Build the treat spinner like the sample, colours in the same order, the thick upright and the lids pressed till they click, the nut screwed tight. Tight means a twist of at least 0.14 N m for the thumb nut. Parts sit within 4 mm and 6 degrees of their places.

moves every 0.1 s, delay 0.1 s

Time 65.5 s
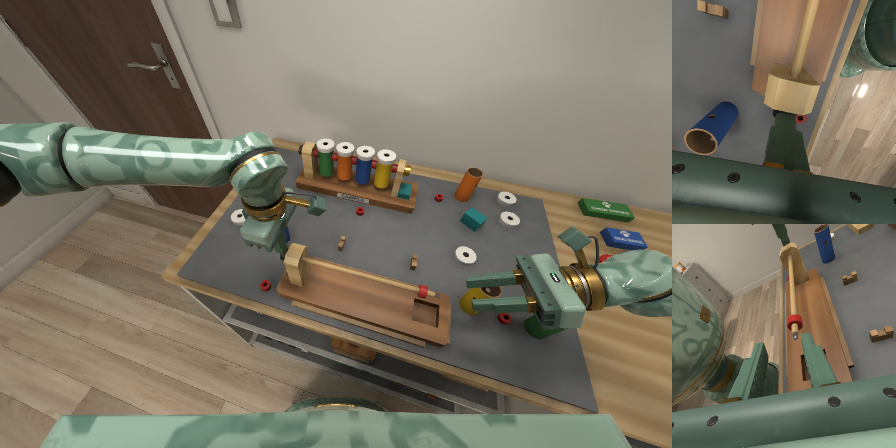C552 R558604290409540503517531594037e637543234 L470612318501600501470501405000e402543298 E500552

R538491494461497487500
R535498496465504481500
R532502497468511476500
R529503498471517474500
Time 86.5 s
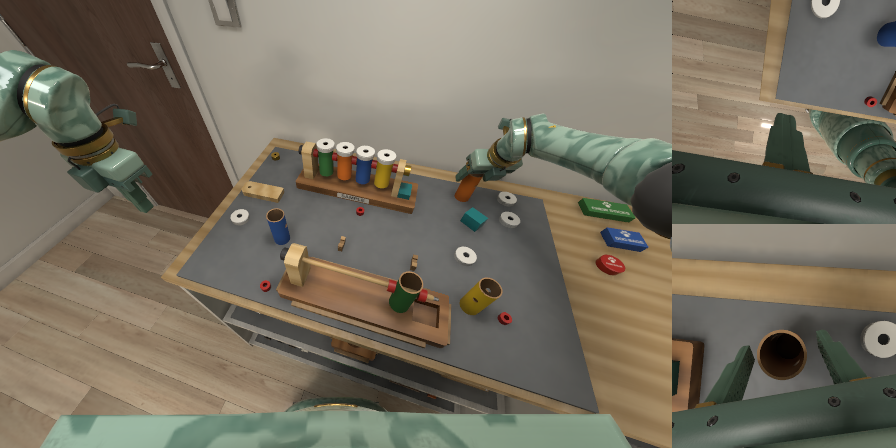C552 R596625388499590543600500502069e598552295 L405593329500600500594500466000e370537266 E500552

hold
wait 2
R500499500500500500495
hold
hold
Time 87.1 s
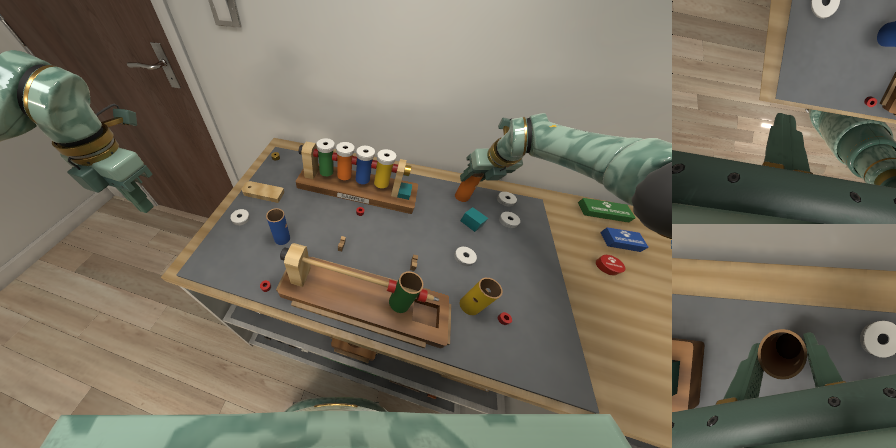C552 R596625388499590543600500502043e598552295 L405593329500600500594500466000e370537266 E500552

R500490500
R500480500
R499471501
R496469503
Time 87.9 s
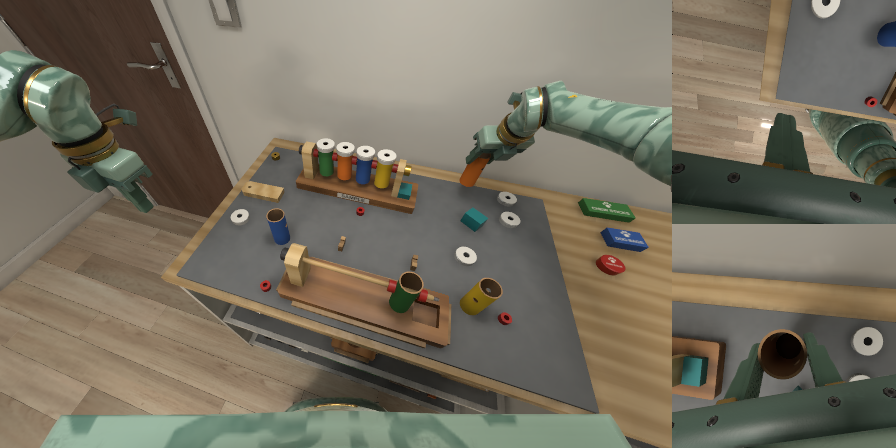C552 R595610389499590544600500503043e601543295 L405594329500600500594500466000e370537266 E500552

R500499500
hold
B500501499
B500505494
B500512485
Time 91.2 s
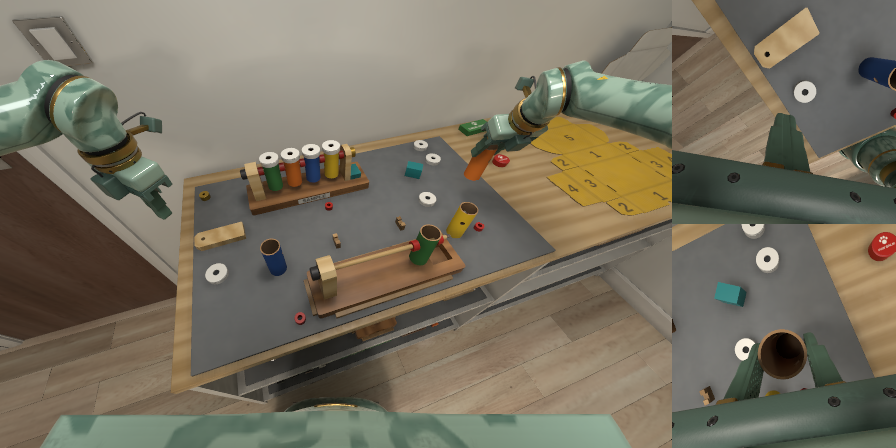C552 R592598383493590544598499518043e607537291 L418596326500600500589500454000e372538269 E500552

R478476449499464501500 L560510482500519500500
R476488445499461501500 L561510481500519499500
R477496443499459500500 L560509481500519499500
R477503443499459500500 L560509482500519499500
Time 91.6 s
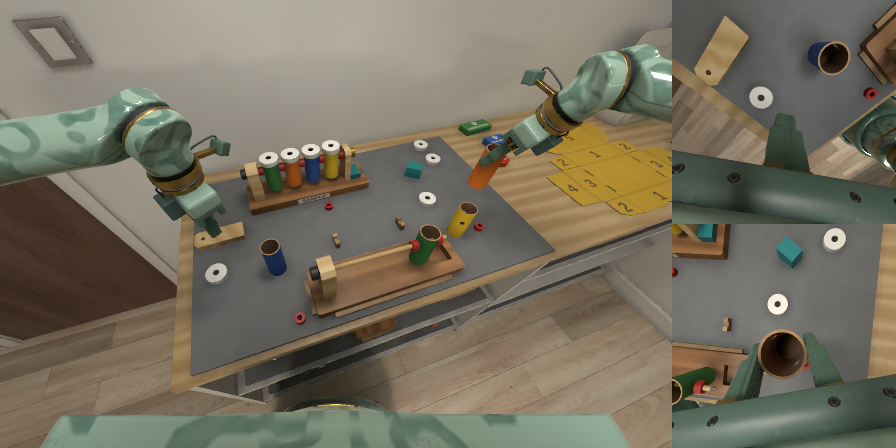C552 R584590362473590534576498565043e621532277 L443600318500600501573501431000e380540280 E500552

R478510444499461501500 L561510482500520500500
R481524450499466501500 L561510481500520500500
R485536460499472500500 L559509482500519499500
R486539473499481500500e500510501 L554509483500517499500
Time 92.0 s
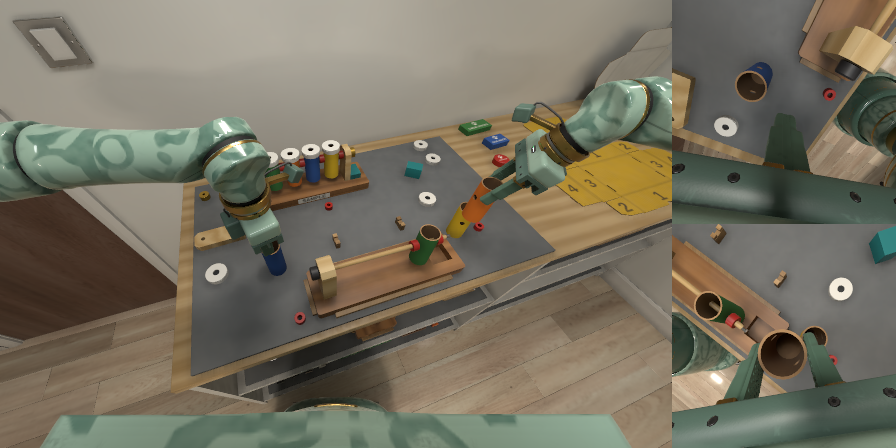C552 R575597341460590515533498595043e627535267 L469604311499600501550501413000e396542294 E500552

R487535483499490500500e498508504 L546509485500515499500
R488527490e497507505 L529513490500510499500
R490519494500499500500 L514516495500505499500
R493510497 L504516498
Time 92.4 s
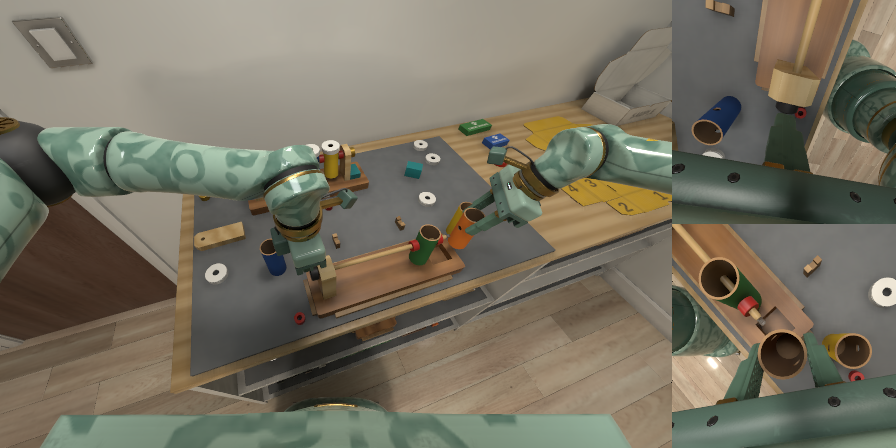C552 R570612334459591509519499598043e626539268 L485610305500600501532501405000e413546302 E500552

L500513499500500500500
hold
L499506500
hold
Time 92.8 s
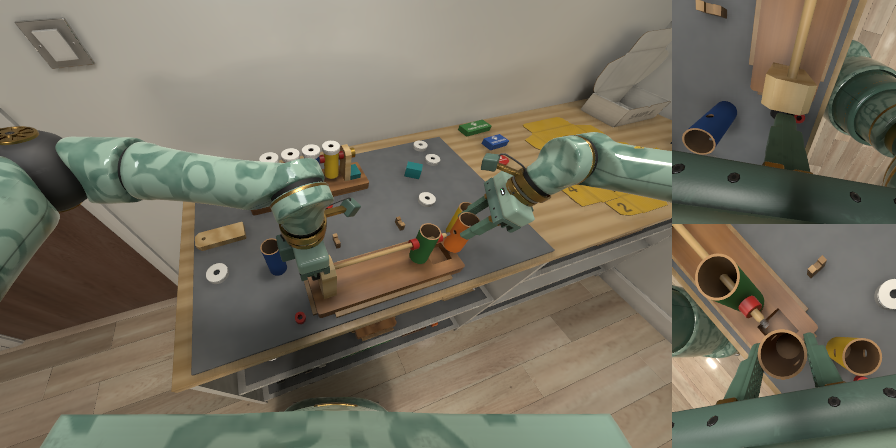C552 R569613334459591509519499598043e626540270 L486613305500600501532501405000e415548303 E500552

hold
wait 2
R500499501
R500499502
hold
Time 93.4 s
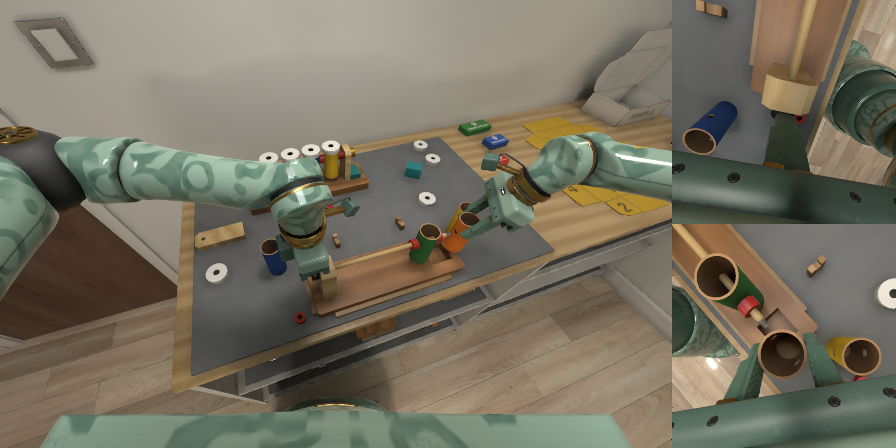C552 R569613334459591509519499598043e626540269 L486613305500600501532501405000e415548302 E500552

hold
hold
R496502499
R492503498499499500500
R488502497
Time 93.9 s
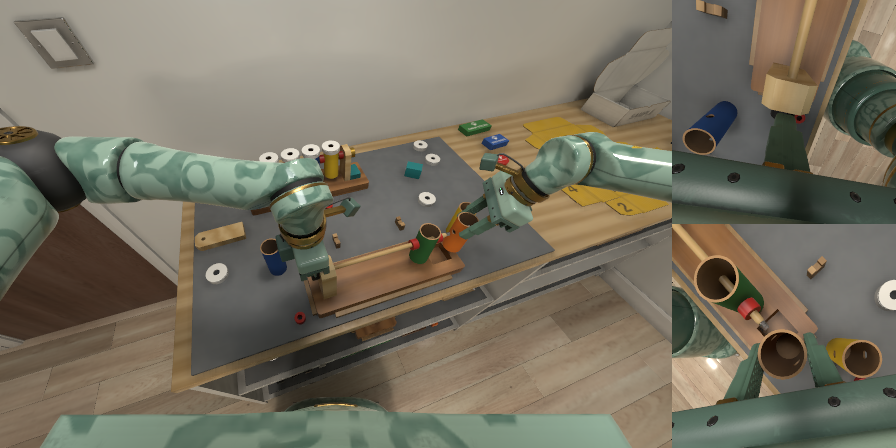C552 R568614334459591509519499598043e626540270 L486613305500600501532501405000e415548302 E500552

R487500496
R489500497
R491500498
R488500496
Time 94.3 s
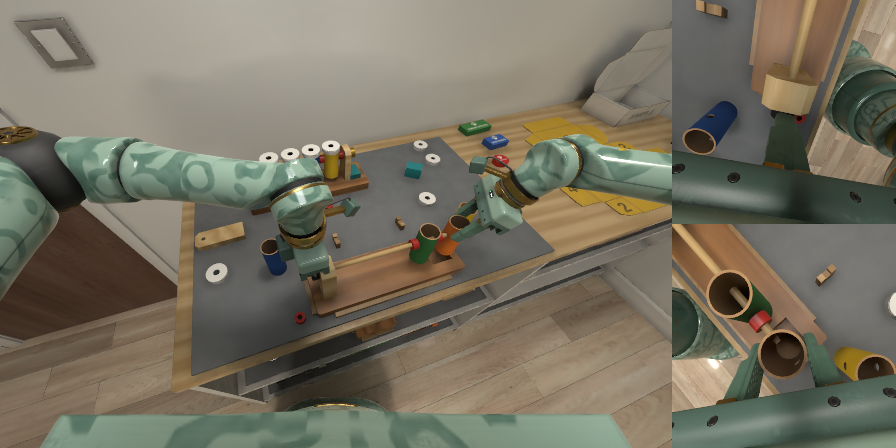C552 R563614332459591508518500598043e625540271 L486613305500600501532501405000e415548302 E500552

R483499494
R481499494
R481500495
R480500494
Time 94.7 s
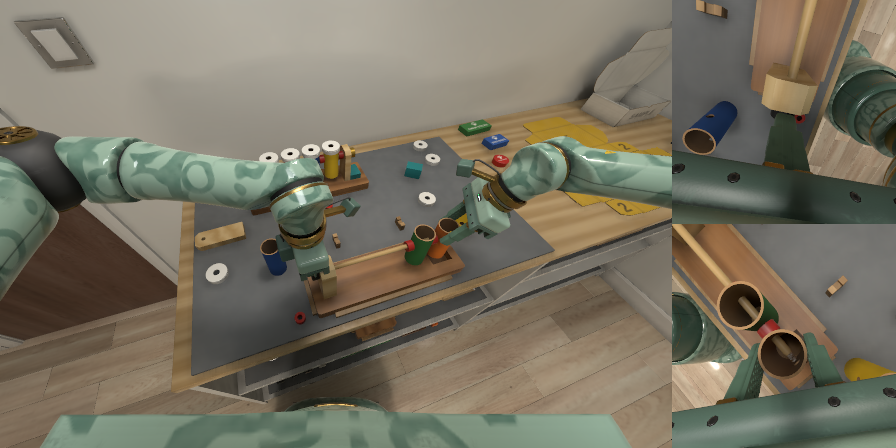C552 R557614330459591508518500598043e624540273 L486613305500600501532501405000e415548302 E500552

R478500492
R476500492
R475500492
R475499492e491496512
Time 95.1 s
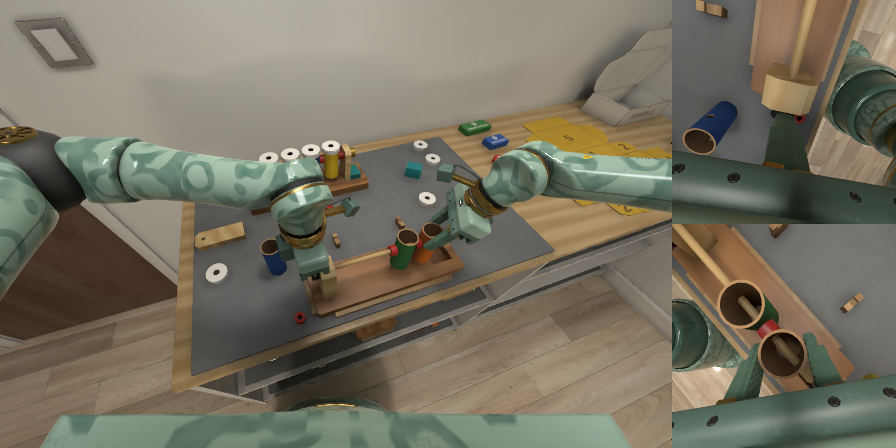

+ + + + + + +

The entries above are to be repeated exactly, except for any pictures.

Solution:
Build the treat spinner like the sample, colours in the same order, the thick upright and the lids pressed till they click, the nut screwed tight. Tight means a twist of at least 0.14 N m for the thumb nut. Parts sit within 4 mm and 6 degrees of their places.

moves every 0.1 s, delay 0.1 s

Time 65.5 s
C552 R558604290409540503517531594037e637543234 L470612318501600501470501405000e402543298 E500552

R538491494461497487500
R535498496465504481500
R532502497468511476500
R529503498471517474500
Time 86.5 s
C552 R596625388499590543600500502069e598552295 L405593329500600500594500466000e370537266 E500552

hold
wait 2
R500499500500500500495
hold
hold
Time 87.1 s
C552 R596625388499590543600500502043e598552295 L405593329500600500594500466000e370537266 E500552

R500490500
R500480500
R499471501
R496469503
Time 87.9 s
C552 R595610389499590544600500503043e601543295 L405594329500600500594500466000e370537266 E500552

R500499500
hold
B500501499
B500505494
B500512485
Time 91.2 s
C552 R592598383493590544598499518043e607537291 L418596326500600500589500454000e372538269 E500552

R478476449499464501500 L560510482500519500500
R476488445499461501500 L561510481500519499500
R477496443499459500500 L560509481500519499500
R477503443499459500500 L560509482500519499500
Time 91.6 s
C552 R584590362473590534576498565043e621532277 L443600318500600501573501431000e380540280 E500552

R478510444499461501500 L561510482500520500500
R481524450499466501500 L561510481500520500500
R485536460499472500500 L559509482500519499500
R486539473499481500500e500510501 L554509483500517499500
Time 92.0 s
C552 R575597341460590515533498595043e627535267 L469604311499600501550501413000e396542294 E500552

R487535483499490500500e498508504 L546509485500515499500
R488527490e497507505 L529513490500510499500
R490519494500499500500 L514516495500505499500
R493510497 L504516498
Time 92.4 s
C552 R570612334459591509519499598043e626539268 L485610305500600501532501405000e413546302 E500552

L500513499500500500500
hold
L499506500
hold
Time 92.8 s
C552 R569613334459591509519499598043e626540270 L486613305500600501532501405000e415548303 E500552

hold
wait 2
R500499501
R500499502
hold
Time 93.4 s
C552 R569613334459591509519499598043e626540269 L486613305500600501532501405000e415548302 E500552

hold
hold
R496502499
R492503498499499500500
R488502497
Time 93.9 s
C552 R568614334459591509519499598043e626540270 L486613305500600501532501405000e415548302 E500552

R487500496
R489500497
R491500498
R488500496
Time 94.3 s
C552 R563614332459591508518500598043e625540271 L486613305500600501532501405000e415548302 E500552

R483499494
R481499494
R481500495
R480500494
Time 94.7 s
C552 R557614330459591508518500598043e624540273 L486613305500600501532501405000e415548302 E500552

R478500492
R476500492
R475500492
R475499492e491496512
Time 95.1 s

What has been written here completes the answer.